5. How does target risk explain risky behaviour? What is some evidence for this concept?
6. What is Shared Space, and how does it reduce the risk of collisions?
H. W. Heinrich (1931): Industrial accident prevention: A scientific approach
- worked for Travelers Insurance Company
- analyzed over 550,000 workplace incidents
- observed a constant ratio between fatal/major injury incidents, minor injury incidents, and near-miss/no injury incidents of 1:29:300 (Heinrich’s Law, Heinrich’s Ratio, or Heinrich’s ________ ________)

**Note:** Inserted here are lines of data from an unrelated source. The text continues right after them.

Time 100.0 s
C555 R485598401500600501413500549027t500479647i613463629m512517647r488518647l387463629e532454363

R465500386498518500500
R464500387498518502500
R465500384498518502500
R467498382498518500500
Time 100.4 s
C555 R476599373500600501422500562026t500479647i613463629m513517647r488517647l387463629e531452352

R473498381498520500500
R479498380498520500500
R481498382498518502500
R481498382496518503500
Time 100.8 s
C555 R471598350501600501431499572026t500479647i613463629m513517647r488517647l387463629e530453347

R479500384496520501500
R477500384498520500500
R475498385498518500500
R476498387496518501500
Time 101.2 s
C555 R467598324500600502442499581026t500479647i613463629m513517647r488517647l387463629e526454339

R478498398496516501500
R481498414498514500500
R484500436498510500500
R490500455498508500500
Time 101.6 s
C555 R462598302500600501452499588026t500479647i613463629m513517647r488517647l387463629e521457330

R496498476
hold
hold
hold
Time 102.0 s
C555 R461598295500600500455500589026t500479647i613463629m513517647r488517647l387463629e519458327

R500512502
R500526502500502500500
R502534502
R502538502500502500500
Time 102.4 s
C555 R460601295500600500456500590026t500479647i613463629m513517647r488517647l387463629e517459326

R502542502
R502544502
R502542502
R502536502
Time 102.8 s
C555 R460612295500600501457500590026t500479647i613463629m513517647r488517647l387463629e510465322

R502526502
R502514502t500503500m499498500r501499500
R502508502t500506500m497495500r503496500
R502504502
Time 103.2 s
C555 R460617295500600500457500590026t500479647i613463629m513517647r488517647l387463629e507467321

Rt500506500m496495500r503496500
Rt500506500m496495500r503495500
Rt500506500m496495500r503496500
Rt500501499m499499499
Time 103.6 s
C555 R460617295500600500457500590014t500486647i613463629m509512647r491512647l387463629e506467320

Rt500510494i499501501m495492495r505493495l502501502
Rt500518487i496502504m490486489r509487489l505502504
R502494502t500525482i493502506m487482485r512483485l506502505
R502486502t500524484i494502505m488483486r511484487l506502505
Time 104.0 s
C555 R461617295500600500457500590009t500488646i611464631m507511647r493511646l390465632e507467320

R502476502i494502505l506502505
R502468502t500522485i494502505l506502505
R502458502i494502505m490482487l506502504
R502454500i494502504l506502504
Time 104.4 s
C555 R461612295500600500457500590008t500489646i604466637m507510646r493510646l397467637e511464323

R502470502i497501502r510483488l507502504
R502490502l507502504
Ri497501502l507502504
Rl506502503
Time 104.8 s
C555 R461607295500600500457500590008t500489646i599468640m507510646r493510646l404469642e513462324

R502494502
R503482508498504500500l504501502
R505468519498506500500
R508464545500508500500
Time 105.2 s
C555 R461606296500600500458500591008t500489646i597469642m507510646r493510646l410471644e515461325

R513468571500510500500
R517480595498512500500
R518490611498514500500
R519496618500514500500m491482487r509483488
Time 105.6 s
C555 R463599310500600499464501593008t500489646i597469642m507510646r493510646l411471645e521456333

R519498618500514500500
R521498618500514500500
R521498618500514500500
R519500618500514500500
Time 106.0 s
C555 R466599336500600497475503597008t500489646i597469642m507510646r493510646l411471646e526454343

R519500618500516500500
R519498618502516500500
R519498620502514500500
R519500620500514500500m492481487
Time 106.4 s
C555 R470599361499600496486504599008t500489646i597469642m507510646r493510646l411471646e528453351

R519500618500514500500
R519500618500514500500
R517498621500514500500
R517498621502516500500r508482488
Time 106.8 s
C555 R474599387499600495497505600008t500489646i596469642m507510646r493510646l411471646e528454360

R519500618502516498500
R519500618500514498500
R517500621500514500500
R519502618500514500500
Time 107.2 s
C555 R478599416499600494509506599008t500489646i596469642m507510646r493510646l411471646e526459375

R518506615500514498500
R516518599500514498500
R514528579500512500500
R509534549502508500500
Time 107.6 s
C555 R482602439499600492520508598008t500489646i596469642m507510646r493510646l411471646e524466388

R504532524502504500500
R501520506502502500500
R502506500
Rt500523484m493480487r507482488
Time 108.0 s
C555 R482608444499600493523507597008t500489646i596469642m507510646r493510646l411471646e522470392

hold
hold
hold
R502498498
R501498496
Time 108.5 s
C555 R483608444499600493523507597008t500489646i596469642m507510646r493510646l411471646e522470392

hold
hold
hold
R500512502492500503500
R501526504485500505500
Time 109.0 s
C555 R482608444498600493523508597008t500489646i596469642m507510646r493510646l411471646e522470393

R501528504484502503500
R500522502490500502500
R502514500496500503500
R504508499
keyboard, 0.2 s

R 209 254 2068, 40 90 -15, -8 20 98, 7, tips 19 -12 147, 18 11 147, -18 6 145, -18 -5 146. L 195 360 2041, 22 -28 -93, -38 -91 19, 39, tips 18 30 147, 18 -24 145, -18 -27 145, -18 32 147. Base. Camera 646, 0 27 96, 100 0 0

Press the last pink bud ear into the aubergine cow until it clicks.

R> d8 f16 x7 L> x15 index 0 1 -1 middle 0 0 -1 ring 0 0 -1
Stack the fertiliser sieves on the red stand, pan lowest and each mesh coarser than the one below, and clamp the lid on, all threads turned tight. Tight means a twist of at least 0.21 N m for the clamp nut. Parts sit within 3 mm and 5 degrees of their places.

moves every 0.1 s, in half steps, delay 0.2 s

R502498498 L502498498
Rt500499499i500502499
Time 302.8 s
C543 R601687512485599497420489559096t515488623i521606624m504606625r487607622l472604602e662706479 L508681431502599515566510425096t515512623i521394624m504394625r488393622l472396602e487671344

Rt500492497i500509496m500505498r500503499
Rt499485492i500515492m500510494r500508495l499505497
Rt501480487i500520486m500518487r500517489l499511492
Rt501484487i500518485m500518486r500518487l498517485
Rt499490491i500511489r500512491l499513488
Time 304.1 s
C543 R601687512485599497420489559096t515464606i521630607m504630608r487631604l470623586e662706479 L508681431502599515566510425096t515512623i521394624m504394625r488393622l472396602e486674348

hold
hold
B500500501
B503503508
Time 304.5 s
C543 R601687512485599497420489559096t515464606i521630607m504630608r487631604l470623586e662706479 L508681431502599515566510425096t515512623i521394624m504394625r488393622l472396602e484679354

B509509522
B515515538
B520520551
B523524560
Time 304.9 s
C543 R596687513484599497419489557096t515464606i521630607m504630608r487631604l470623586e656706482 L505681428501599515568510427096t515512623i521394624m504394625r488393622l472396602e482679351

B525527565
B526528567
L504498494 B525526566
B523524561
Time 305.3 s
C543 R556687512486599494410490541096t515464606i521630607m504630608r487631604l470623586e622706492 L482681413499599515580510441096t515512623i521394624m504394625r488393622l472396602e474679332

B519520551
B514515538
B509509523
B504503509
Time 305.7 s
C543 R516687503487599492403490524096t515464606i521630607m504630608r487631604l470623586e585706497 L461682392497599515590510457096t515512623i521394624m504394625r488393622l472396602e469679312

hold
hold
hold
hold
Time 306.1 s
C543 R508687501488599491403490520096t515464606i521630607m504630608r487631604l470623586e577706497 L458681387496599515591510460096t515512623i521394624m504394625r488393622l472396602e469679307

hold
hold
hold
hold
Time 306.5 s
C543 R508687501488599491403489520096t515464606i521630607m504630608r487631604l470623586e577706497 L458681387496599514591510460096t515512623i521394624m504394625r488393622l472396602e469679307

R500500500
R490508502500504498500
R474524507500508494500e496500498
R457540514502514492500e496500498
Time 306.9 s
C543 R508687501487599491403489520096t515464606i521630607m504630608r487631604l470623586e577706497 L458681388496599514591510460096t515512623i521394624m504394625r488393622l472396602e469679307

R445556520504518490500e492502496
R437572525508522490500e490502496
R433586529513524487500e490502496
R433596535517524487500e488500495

- promoted ___________-_____ safety:
• 88% of industrial accidents were caused by unsafe acts
• 10% by unsafe conditions
• 2% were unavoidable
- claimed that analyzing the more-frequent, less-severe incidents can identify factors that will reduce major incidents
- criticisms (Anderson & Denkl, 2010):
Heinrich's ratio is difficult to replicate
too much blame placed on front-line workers (and not, say, management policies)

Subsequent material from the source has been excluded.